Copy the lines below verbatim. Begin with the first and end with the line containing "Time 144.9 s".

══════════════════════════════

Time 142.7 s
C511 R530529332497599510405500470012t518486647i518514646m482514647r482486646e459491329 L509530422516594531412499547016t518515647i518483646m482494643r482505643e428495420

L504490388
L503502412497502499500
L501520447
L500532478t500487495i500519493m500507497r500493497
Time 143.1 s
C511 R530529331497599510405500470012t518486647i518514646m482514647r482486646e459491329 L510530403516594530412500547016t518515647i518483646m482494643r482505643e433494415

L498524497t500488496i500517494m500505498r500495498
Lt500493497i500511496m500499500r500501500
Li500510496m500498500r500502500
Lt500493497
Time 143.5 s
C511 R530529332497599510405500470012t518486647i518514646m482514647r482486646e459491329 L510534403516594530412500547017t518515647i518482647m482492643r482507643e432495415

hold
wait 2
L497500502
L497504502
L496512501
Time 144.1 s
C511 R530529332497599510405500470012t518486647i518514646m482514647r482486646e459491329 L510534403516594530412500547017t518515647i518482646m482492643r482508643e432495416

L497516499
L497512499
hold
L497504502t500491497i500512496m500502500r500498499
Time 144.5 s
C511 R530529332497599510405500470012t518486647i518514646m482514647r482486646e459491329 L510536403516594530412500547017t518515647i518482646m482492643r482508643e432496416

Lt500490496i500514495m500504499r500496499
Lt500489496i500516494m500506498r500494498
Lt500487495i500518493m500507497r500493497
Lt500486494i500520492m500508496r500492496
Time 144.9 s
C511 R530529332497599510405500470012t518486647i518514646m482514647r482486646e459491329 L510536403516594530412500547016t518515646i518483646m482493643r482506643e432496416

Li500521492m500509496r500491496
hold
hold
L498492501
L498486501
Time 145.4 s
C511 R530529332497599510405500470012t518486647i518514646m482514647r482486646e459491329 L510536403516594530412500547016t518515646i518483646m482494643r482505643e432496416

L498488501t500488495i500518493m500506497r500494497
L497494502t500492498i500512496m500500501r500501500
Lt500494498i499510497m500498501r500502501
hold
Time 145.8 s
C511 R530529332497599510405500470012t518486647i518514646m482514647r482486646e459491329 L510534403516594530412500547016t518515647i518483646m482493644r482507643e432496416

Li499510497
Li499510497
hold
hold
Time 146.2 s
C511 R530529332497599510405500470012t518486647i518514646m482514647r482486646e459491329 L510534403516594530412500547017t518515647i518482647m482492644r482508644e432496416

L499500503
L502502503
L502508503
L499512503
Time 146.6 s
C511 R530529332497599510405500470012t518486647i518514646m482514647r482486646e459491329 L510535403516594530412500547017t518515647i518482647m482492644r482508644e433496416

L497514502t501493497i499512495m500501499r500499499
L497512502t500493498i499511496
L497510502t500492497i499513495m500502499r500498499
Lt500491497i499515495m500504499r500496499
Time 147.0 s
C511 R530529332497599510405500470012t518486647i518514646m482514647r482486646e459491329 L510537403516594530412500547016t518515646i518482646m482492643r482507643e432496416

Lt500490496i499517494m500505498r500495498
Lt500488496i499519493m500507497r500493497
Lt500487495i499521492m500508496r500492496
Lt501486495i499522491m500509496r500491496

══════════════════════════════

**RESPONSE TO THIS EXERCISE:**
Time 142.7 s
C511 R530529332497599510405500470012t518486647i518514646m482514647r482486646e459491329 L509530422516594531412499547016t518515647i518483646m482494643r482505643e428495420

L504490388
L503502412497502499500
L501520447
L500532478t500487495i500519493m500507497r500493497
Time 143.1 s
C511 R530529331497599510405500470012t518486647i518514646m482514647r482486646e459491329 L510530403516594530412500547016t518515647i518483646m482494643r482505643e433494415

L498524497t500488496i500517494m500505498r500495498
Lt500493497i500511496m500499500r500501500
Li500510496m500498500r500502500
Lt500493497
Time 143.5 s
C511 R530529332497599510405500470012t518486647i518514646m482514647r482486646e459491329 L510534403516594530412500547017t518515647i518482647m482492643r482507643e432495415

hold
wait 2
L497500502
L497504502
L496512501
Time 144.1 s
C511 R530529332497599510405500470012t518486647i518514646m482514647r482486646e459491329 L510534403516594530412500547017t518515647i518482646m482492643r482508643e432495416

L497516499
L497512499
hold
L497504502t500491497i500512496m500502500r500498499
Time 144.5 s
C511 R530529332497599510405500470012t518486647i518514646m482514647r482486646e459491329 L510536403516594530412500547017t518515647i518482646m482492643r482508643e432496416

Lt500490496i500514495m500504499r500496499
Lt500489496i500516494m500506498r500494498
Lt500487495i500518493m500507497r500493497
Lt500486494i500520492m500508496r500492496
Time 144.9 s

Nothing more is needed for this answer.